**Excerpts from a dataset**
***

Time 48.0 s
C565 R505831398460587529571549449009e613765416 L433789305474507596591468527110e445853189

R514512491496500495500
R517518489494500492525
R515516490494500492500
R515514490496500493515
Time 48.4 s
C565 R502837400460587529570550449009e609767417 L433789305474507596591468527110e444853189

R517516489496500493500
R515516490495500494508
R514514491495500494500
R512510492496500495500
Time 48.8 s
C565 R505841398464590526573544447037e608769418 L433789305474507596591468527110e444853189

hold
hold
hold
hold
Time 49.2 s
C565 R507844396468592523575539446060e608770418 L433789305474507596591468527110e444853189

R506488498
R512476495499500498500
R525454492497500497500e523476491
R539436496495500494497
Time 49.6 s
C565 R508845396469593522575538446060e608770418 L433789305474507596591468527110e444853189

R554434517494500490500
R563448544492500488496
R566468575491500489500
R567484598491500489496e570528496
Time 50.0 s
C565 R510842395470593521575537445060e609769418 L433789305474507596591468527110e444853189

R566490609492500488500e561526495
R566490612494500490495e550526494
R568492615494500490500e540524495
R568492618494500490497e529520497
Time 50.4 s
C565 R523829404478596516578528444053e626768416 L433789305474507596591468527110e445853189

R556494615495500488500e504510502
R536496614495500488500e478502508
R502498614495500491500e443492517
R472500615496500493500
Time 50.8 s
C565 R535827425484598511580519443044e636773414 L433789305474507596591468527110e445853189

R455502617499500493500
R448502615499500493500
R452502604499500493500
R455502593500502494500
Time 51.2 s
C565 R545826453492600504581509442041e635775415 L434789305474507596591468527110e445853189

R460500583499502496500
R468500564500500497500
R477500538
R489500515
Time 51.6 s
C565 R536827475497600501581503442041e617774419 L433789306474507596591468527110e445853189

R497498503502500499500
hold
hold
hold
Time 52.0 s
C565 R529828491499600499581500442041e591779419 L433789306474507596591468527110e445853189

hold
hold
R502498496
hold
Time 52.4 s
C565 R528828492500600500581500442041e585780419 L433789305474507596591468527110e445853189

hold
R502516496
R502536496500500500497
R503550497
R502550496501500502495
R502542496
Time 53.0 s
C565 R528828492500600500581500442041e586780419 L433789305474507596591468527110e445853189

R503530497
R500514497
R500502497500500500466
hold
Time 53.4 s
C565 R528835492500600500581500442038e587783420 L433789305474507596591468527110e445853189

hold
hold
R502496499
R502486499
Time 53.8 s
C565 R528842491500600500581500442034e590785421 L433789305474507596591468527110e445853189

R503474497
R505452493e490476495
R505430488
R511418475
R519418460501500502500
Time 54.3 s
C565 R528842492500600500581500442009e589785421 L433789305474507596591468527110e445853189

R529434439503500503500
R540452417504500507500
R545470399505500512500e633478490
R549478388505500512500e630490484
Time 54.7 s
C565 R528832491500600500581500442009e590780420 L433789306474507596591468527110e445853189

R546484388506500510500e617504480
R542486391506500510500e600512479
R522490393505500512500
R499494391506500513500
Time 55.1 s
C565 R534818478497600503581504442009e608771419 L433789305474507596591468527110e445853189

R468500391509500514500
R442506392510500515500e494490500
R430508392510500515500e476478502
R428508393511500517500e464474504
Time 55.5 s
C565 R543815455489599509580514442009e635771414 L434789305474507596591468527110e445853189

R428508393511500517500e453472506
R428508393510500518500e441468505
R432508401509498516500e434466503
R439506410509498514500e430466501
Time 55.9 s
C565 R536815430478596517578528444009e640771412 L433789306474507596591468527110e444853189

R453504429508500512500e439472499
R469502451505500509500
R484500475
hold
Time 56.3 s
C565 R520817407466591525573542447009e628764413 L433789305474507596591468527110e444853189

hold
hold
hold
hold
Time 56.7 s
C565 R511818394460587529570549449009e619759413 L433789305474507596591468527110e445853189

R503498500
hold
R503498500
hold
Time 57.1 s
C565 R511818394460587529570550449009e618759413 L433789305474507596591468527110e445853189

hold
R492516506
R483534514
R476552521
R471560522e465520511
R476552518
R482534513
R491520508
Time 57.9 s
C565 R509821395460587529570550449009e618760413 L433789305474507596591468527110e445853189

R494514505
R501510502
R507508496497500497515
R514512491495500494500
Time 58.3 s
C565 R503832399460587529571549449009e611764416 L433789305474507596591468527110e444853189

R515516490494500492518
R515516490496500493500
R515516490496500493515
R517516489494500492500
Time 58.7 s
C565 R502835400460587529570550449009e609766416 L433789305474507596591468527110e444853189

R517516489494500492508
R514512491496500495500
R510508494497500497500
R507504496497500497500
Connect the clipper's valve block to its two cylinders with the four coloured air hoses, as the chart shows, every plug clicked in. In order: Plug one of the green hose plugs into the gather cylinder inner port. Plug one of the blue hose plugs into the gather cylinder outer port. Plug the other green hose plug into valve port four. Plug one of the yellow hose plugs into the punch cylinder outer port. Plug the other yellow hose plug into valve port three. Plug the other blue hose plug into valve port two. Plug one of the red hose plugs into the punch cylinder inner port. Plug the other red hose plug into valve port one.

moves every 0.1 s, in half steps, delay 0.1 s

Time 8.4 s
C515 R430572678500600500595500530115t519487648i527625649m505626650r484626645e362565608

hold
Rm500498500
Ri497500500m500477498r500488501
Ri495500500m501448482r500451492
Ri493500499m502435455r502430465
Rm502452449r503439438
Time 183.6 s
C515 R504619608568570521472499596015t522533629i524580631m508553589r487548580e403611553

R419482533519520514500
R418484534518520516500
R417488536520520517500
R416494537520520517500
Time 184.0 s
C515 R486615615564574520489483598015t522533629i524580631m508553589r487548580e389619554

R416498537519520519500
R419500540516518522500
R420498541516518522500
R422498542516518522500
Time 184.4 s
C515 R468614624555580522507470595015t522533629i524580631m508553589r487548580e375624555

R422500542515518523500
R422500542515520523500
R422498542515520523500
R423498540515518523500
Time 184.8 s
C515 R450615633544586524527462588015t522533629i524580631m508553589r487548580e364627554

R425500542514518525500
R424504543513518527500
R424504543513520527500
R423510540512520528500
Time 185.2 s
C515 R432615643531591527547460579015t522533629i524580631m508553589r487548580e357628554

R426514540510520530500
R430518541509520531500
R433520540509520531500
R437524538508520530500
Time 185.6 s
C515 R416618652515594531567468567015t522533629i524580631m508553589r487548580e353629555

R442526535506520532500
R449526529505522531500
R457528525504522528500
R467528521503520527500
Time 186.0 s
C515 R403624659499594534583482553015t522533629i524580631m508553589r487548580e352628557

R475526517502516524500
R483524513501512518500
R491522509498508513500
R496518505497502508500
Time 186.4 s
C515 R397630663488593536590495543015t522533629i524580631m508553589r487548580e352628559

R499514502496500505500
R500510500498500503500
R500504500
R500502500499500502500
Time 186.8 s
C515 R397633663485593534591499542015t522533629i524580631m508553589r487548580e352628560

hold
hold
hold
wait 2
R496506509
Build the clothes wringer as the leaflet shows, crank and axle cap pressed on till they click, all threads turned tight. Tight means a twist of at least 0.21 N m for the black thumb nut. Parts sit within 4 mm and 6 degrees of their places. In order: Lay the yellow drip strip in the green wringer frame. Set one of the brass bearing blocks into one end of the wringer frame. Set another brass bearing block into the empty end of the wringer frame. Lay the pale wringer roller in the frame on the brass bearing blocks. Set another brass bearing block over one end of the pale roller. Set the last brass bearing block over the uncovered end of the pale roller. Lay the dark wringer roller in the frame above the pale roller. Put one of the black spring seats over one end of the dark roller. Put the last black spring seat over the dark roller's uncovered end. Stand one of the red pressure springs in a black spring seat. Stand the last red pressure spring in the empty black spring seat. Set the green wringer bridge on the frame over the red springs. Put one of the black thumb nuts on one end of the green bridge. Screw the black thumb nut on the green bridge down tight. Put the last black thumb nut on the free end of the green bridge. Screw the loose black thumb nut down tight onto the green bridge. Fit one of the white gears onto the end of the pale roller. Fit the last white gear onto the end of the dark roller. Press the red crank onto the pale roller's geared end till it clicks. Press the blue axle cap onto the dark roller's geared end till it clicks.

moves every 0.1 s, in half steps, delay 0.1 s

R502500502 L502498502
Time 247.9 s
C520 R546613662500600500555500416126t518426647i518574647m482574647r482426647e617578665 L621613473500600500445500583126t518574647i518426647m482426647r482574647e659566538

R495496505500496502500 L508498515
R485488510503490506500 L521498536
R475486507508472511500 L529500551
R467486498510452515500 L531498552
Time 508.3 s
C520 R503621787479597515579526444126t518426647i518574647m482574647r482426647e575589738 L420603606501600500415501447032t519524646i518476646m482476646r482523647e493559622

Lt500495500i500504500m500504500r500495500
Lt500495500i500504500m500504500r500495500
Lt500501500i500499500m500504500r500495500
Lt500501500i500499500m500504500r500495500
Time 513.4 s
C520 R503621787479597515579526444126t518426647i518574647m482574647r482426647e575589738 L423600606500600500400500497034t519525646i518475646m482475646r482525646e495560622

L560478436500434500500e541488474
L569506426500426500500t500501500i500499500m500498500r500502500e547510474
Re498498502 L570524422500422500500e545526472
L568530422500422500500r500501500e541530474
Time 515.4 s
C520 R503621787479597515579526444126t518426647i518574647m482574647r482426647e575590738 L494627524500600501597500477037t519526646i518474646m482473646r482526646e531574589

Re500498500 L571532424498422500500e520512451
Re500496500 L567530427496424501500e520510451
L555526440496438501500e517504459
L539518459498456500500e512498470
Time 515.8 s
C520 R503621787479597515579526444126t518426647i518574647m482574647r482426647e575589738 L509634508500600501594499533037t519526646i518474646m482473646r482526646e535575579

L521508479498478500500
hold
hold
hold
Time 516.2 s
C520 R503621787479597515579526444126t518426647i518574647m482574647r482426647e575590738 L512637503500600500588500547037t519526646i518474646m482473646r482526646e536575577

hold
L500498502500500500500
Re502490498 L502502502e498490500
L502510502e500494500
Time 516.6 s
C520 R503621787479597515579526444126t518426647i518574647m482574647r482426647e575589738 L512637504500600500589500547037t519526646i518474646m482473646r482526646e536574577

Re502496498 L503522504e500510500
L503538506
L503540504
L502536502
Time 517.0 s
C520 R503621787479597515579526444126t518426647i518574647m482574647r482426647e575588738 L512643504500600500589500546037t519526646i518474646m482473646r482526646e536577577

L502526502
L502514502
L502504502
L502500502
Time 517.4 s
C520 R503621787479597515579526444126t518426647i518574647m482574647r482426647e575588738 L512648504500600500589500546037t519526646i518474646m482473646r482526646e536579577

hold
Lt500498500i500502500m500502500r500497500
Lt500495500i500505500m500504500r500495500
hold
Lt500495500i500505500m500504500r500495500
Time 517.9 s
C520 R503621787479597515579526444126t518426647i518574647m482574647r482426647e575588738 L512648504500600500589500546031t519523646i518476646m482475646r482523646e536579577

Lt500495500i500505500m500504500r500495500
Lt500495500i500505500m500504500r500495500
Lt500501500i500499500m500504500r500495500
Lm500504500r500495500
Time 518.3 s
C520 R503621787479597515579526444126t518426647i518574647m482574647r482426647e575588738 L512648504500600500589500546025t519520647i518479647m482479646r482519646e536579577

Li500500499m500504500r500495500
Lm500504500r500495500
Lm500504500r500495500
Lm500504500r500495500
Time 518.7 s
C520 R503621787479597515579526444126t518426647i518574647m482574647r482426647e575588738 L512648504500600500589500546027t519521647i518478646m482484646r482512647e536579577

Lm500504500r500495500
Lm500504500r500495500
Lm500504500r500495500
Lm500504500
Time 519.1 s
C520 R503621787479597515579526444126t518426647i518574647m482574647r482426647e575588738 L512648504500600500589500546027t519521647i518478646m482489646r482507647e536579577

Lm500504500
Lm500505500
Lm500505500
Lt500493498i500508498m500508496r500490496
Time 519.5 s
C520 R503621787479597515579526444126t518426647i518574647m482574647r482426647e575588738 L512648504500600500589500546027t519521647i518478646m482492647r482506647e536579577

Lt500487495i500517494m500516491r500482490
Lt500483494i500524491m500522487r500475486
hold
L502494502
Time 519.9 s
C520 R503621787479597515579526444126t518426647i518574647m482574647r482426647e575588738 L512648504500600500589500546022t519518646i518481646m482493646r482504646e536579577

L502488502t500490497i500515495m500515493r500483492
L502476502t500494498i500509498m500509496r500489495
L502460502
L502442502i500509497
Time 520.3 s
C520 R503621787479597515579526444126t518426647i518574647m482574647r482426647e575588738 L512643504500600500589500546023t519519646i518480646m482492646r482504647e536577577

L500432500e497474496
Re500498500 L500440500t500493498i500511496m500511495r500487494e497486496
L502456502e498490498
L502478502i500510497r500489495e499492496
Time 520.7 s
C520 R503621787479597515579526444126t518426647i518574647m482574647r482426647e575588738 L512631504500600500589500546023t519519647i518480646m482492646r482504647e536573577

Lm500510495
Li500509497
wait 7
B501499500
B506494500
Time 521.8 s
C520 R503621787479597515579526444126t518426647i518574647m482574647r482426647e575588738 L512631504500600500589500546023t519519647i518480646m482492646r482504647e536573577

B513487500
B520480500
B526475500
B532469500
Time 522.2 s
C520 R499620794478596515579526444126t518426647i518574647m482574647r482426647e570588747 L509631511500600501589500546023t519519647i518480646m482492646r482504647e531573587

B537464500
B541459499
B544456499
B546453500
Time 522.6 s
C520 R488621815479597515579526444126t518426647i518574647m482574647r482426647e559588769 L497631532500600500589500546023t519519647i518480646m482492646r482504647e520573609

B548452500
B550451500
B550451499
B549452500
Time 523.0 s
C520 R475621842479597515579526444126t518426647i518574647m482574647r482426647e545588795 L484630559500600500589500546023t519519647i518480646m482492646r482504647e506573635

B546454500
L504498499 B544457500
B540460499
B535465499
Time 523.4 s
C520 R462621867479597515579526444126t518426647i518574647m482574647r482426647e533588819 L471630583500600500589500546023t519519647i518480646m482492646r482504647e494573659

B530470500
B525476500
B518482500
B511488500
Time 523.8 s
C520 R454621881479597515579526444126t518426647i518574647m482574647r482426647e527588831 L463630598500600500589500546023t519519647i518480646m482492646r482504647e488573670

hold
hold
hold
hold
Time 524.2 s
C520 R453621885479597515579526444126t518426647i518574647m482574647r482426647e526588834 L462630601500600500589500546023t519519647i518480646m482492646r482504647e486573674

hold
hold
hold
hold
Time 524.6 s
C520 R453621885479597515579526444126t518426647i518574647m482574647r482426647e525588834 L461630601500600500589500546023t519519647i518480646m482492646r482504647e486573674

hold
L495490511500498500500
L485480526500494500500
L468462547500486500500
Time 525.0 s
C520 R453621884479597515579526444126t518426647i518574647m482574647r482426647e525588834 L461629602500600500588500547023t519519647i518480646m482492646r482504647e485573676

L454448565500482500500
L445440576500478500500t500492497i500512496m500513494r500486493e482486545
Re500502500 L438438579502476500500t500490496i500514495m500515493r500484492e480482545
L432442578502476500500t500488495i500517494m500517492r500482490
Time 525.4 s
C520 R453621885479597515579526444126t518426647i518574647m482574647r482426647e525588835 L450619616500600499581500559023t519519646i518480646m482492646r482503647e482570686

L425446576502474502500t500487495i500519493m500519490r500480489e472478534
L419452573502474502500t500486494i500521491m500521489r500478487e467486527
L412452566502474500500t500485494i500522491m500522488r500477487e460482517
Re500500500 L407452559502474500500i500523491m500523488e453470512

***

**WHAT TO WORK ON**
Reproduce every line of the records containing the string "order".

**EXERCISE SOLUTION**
Connect the clipper's valve block to its two cylinders with the four coloured air hoses, as the chart shows, every plug clicked in. In order: Plug one of the green hose plugs into the gather cylinder inner port. Plug one of the blue hose plugs into the gather cylinder outer port. Plug the other green hose plug into valve port four. Plug one of the yellow hose plugs into the punch cylinder outer port. Plug the other yellow hose plug into valve port three. Plug the other blue hose plug into valve port two. Plug one of the red hose plugs into the punch cylinder inner port. Plug the other red hose plug into valve port one.
Build the clothes wringer as the leaflet shows, crank and axle cap pressed on till they click, all threads turned tight. Tight means a twist of at least 0.21 N m for the black thumb nut. Parts sit within 4 mm and 6 degrees of their places. In order: Lay the yellow drip strip in the green wringer frame. Set one of the brass bearing blocks into one end of the wringer frame. Set another brass bearing block into the empty end of the wringer frame. Lay the pale wringer roller in the frame on the brass bearing blocks. Set another brass bearing block over one end of the pale roller. Set the last brass bearing block over the uncovered end of the pale roller. Lay the dark wringer roller in the frame above the pale roller. Put one of the black spring seats over one end of the dark roller. Put the last black spring seat over the dark roller's uncovered end. Stand one of the red pressure springs in a black spring seat. Stand the last red pressure spring in the empty black spring seat. Set the green wringer bridge on the frame over the red springs. Put one of the black thumb nuts on one end of the green bridge. Screw the black thumb nut on the green bridge down tight. Put the last black thumb nut on the free end of the green bridge. Screw the loose black thumb nut down tight onto the green bridge. Fit one of the white gears onto the end of the pale roller. Fit the last white gear onto the end of the dark roller. Press the red crank onto the pale roller's geared end till it clicks. Press the blue axle cap onto the dark roller's geared end till it clicks.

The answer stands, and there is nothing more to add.